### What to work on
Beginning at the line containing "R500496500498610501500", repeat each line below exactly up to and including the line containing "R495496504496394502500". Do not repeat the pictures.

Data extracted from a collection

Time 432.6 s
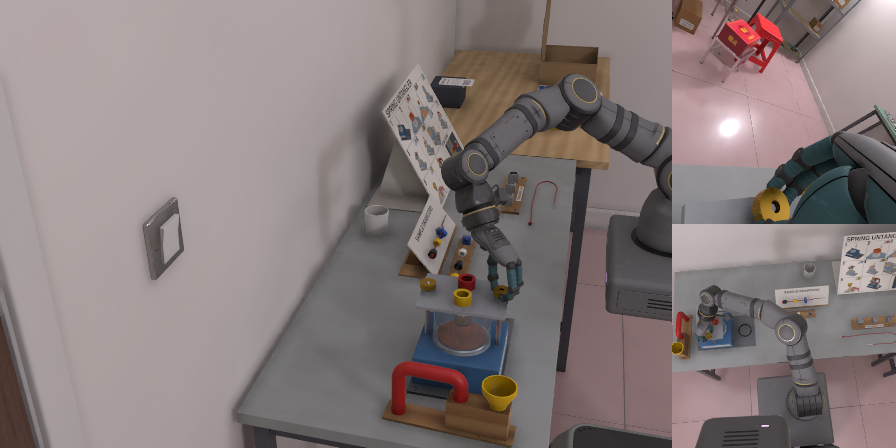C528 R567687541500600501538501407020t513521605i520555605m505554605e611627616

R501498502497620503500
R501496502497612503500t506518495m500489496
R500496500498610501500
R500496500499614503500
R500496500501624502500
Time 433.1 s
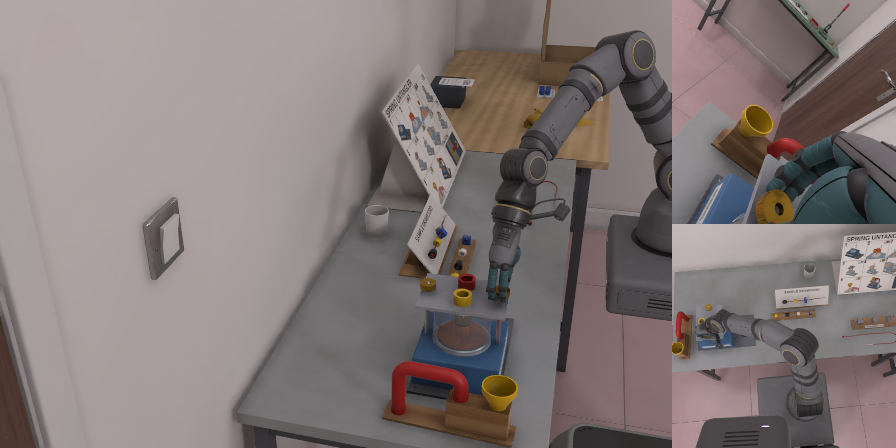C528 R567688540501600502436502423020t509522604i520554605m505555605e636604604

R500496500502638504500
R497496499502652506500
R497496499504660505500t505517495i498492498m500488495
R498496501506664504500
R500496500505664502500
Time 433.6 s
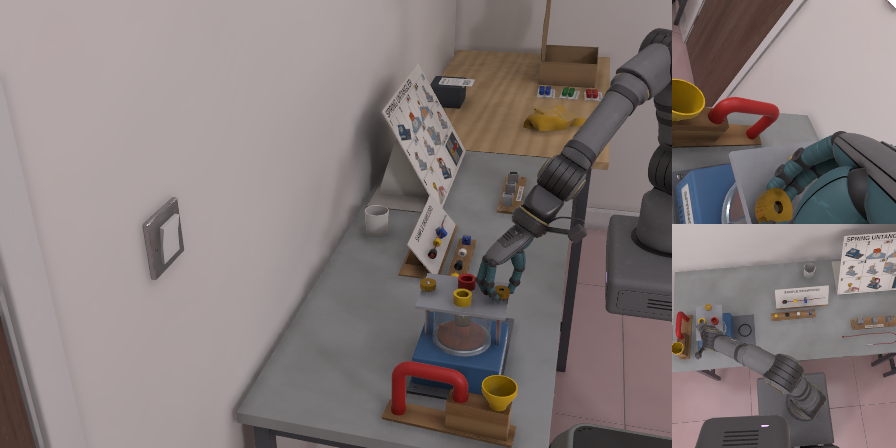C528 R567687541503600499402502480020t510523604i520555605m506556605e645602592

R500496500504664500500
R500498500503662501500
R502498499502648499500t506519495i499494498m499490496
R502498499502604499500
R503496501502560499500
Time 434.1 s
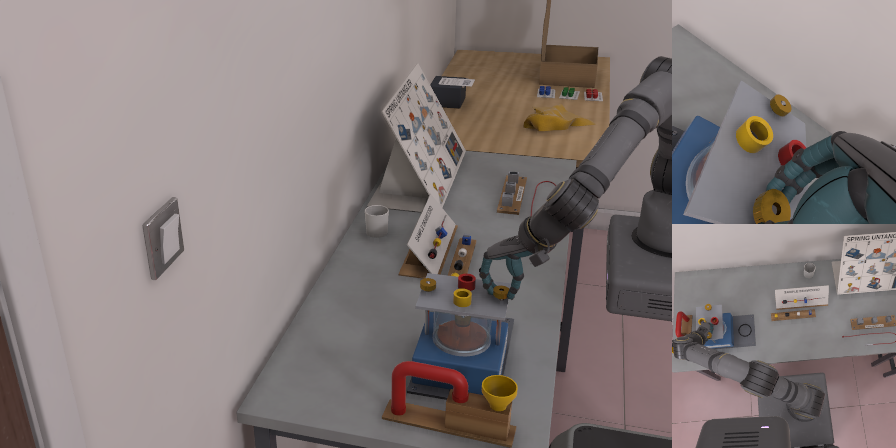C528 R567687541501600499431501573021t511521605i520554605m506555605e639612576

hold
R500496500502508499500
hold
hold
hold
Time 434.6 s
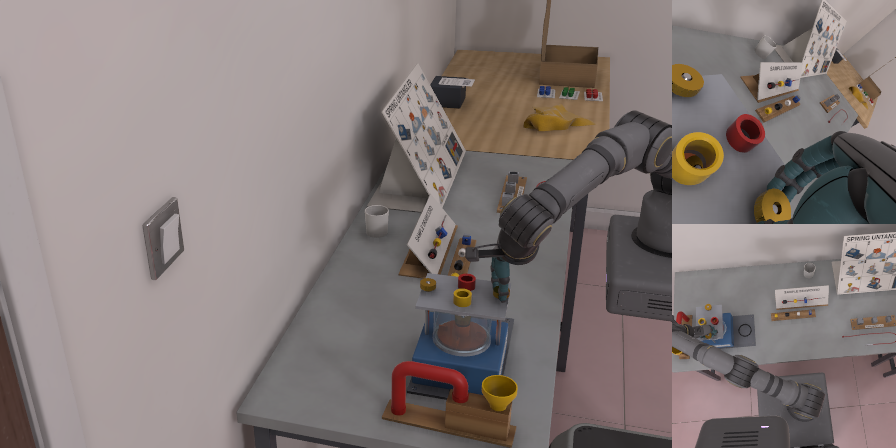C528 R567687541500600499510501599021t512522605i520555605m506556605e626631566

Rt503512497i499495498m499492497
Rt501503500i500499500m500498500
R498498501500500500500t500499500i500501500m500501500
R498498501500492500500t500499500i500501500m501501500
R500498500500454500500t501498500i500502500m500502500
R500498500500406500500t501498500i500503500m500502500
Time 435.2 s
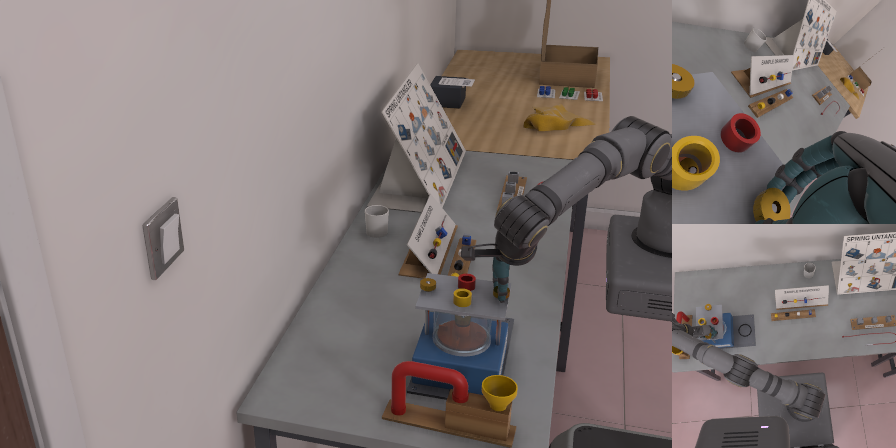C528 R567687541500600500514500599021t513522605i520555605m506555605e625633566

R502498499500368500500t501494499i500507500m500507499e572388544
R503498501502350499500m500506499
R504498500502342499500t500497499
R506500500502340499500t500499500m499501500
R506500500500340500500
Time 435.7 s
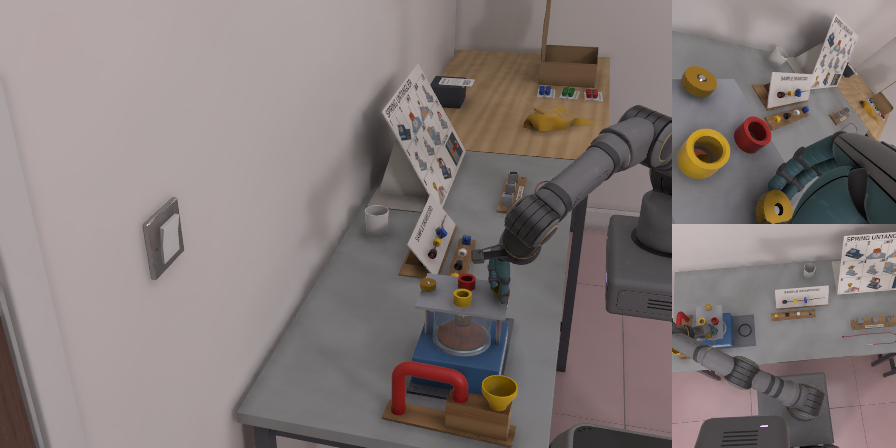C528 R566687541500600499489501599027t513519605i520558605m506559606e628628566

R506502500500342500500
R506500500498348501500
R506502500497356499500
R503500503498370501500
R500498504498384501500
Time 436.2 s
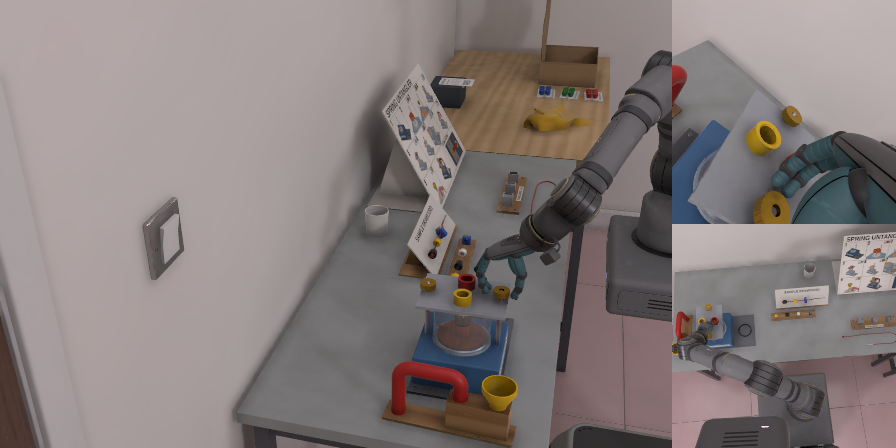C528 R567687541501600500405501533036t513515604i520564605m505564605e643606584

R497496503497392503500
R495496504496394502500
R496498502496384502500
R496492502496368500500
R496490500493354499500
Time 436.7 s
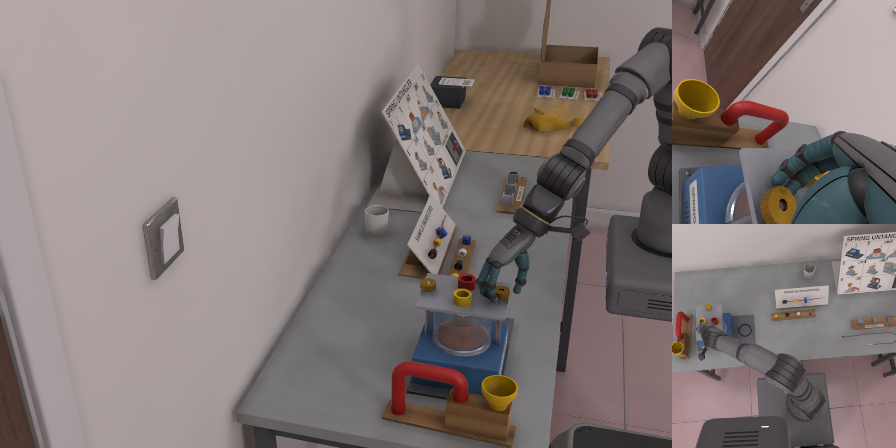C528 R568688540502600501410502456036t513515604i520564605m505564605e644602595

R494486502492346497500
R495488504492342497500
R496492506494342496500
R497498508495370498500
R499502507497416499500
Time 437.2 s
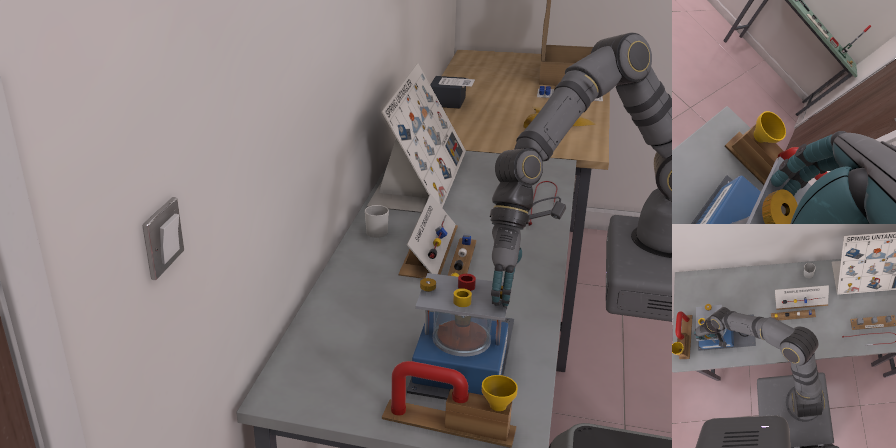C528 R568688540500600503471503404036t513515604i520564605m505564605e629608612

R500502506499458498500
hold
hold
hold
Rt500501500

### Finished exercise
R500496500498610501500
R500496500499614503500
R500496500501624502500
Time 433.1 s
C528 R567688540501600502436502423020t509522604i520554605m505555605e636604604

R500496500502638504500
R497496499502652506500
R497496499504660505500t505517495i498492498m500488495
R498496501506664504500
R500496500505664502500
Time 433.6 s
C528 R567687541503600499402502480020t510523604i520555605m506556605e645602592

R500496500504664500500
R500498500503662501500
R502498499502648499500t506519495i499494498m499490496
R502498499502604499500
R503496501502560499500
Time 434.1 s
C528 R567687541501600499431501573021t511521605i520554605m506555605e639612576

hold
R500496500502508499500
hold
hold
hold
Time 434.6 s
C528 R567687541500600499510501599021t512522605i520555605m506556605e626631566

Rt503512497i499495498m499492497
Rt501503500i500499500m500498500
R498498501500500500500t500499500i500501500m500501500
R498498501500492500500t500499500i500501500m501501500
R500498500500454500500t501498500i500502500m500502500
R500498500500406500500t501498500i500503500m500502500
Time 435.2 s
C528 R567687541500600500514500599021t513522605i520555605m506555605e625633566

R502498499500368500500t501494499i500507500m500507499e572388544
R503498501502350499500m500506499
R504498500502342499500t500497499
R506500500502340499500t500499500m499501500
R506500500500340500500
Time 435.7 s
C528 R566687541500600499489501599027t513519605i520558605m506559606e628628566

R506502500500342500500
R506500500498348501500
R506502500497356499500
R503500503498370501500
R500498504498384501500
Time 436.2 s
C528 R567687541501600500405501533036t513515604i520564605m505564605e643606584

R497496503497392503500
R495496504496394502500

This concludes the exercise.